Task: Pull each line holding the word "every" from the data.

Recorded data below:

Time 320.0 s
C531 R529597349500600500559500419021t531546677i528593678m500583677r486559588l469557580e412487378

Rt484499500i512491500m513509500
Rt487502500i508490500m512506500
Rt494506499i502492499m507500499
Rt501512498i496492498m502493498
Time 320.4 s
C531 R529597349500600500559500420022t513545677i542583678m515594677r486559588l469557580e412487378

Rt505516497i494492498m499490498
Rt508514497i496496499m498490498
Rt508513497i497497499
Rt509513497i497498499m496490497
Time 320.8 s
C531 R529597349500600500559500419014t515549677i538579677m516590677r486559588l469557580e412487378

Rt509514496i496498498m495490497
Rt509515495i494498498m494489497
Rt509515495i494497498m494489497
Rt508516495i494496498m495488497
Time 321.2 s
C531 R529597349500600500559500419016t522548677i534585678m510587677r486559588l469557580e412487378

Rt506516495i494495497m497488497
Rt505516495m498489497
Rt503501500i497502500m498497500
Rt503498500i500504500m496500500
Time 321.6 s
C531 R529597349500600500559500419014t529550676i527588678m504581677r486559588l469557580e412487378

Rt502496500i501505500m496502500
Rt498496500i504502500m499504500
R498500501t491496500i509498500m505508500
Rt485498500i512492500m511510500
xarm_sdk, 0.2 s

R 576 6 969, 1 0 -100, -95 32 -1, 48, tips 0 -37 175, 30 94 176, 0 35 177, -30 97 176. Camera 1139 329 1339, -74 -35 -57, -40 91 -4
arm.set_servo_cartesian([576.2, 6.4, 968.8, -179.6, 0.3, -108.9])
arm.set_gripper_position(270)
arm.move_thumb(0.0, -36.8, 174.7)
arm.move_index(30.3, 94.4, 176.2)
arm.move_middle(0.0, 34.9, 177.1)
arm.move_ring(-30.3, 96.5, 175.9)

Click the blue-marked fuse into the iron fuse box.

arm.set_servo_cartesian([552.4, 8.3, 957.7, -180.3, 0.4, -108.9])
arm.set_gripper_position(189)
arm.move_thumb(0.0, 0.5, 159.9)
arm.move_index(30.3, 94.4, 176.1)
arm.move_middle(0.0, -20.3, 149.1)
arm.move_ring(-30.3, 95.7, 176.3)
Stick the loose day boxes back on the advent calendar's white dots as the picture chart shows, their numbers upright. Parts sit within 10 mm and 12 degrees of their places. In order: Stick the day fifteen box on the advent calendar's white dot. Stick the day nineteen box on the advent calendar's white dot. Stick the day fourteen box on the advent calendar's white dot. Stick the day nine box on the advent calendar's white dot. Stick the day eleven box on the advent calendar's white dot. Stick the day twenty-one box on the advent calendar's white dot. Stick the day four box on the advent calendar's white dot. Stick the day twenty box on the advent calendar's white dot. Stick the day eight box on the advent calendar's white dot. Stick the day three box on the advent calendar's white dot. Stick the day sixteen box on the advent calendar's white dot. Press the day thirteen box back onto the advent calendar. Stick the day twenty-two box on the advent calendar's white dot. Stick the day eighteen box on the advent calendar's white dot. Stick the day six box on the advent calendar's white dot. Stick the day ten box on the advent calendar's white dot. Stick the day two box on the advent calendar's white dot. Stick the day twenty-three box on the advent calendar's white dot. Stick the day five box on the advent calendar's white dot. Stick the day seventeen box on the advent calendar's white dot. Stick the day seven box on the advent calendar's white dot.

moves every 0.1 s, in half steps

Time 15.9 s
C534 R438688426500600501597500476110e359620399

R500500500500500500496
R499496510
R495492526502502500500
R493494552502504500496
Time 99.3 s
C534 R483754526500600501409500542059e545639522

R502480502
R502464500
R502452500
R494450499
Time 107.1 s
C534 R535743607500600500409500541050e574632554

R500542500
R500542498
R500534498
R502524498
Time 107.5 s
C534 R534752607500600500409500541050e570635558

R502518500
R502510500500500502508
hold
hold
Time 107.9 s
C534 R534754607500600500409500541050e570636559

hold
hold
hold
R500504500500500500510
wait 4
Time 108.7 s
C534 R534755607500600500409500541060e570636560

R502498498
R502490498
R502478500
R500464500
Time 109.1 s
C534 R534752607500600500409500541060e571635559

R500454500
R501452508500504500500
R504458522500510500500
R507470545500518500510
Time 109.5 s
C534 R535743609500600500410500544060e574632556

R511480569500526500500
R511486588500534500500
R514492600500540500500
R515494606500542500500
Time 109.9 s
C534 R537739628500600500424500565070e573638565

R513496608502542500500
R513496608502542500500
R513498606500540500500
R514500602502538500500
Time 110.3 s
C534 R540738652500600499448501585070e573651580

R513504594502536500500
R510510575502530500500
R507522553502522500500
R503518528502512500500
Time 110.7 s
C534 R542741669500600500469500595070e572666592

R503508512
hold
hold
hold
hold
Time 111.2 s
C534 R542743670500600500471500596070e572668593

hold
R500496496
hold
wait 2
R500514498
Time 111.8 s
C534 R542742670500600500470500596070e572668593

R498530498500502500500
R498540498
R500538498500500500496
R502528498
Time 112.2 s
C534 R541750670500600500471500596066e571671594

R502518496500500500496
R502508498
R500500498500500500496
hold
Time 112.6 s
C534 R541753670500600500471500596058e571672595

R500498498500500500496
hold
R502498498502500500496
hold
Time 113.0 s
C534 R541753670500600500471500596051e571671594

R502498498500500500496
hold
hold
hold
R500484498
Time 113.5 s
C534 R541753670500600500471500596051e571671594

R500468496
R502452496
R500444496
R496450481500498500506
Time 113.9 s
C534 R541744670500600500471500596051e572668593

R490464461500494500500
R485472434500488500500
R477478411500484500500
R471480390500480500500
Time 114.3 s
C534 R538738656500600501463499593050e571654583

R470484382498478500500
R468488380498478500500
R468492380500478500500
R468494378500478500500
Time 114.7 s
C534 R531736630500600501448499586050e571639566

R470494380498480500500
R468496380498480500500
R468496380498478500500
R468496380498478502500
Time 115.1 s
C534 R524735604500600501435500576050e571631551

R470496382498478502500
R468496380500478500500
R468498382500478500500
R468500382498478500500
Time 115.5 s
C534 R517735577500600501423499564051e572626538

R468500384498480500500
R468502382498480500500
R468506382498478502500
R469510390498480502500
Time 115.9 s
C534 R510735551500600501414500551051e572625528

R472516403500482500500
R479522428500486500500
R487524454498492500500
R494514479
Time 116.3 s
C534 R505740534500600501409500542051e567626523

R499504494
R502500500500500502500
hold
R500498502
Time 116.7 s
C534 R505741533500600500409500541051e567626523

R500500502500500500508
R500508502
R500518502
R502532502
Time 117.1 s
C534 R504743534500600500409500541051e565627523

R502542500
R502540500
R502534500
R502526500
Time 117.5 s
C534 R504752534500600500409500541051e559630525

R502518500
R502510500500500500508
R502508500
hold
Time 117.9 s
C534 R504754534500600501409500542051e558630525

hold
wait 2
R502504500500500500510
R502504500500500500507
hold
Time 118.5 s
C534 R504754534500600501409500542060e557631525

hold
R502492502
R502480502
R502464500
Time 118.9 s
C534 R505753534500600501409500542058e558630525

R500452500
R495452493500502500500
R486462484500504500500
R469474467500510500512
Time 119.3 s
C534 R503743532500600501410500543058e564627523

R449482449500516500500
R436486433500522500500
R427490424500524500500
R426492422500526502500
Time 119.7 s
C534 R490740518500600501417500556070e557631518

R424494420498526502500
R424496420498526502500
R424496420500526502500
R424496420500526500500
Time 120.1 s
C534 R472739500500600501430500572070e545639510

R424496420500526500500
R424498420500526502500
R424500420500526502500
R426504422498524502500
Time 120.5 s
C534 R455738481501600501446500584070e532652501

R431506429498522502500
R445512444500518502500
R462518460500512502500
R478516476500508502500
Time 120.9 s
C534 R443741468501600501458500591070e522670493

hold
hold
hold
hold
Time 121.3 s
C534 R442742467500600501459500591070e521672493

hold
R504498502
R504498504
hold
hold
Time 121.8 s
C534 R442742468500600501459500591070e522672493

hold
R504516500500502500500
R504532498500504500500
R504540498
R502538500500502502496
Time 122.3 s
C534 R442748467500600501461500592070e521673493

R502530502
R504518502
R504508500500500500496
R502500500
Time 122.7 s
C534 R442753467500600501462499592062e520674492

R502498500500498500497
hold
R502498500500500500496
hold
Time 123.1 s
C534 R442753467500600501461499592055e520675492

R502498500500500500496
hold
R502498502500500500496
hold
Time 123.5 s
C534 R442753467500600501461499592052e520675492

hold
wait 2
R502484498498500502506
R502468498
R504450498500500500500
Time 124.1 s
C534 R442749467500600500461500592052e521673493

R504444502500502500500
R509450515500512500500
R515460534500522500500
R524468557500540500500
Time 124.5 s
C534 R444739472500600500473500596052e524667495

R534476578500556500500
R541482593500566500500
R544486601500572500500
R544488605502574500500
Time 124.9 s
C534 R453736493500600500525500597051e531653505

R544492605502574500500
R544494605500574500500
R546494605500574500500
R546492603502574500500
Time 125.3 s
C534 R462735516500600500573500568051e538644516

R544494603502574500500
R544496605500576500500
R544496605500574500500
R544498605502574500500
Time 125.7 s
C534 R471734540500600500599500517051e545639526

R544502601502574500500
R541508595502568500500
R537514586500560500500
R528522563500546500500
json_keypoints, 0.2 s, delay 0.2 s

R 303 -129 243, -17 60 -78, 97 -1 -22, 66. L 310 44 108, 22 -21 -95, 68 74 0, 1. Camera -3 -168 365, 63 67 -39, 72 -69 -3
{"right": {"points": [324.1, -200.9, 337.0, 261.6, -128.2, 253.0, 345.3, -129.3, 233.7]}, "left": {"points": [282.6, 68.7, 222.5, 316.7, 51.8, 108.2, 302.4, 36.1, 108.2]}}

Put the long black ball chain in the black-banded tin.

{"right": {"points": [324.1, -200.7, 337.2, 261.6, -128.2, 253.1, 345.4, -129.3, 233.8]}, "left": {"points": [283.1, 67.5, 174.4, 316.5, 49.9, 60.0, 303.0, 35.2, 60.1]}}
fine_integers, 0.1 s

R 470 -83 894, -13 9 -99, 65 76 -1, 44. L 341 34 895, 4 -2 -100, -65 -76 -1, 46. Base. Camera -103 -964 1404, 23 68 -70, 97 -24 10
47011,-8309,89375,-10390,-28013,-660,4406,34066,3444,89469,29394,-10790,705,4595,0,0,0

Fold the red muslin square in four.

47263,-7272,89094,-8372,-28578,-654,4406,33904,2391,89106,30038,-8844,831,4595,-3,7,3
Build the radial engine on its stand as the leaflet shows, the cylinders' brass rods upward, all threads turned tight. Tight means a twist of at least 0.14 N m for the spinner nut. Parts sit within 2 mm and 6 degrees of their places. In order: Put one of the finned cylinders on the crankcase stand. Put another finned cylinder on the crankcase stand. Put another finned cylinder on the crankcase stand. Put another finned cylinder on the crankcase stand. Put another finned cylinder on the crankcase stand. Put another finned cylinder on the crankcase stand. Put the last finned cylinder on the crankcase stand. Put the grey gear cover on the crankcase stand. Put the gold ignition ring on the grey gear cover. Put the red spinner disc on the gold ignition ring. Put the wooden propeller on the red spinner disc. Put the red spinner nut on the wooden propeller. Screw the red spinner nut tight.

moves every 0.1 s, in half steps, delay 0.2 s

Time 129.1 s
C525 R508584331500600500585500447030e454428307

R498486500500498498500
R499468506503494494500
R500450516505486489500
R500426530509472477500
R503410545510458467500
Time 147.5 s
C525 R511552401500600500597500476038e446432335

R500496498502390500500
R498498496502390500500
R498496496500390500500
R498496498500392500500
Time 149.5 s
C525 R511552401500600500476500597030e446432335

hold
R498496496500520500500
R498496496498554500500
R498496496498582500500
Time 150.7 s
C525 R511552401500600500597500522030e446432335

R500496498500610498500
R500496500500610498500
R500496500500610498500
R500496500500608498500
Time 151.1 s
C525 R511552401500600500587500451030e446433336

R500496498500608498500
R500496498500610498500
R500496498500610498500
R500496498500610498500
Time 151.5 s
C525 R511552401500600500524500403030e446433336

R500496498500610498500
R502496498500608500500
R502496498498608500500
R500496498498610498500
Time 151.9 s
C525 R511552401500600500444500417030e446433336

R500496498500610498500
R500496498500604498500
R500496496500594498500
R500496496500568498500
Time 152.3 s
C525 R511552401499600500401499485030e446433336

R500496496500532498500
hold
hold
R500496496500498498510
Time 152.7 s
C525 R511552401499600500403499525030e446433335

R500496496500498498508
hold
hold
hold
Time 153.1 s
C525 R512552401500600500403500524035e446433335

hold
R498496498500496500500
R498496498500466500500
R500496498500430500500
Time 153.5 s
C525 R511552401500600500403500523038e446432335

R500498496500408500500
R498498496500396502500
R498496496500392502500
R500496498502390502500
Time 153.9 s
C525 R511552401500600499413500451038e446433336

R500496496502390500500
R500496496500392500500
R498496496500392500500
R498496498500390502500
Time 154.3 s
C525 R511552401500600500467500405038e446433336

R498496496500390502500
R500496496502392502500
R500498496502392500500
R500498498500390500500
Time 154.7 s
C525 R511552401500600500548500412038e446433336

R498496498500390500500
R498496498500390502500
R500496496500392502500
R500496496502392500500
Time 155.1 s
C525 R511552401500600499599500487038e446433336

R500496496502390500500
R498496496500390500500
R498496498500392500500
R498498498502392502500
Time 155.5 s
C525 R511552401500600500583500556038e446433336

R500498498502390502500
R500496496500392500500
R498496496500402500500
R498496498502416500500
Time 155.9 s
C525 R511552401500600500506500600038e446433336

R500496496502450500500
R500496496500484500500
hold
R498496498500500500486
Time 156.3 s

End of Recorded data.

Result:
moves every 0.1 s, in half steps
moves every 0.1 s, in half steps, delay 0.2 s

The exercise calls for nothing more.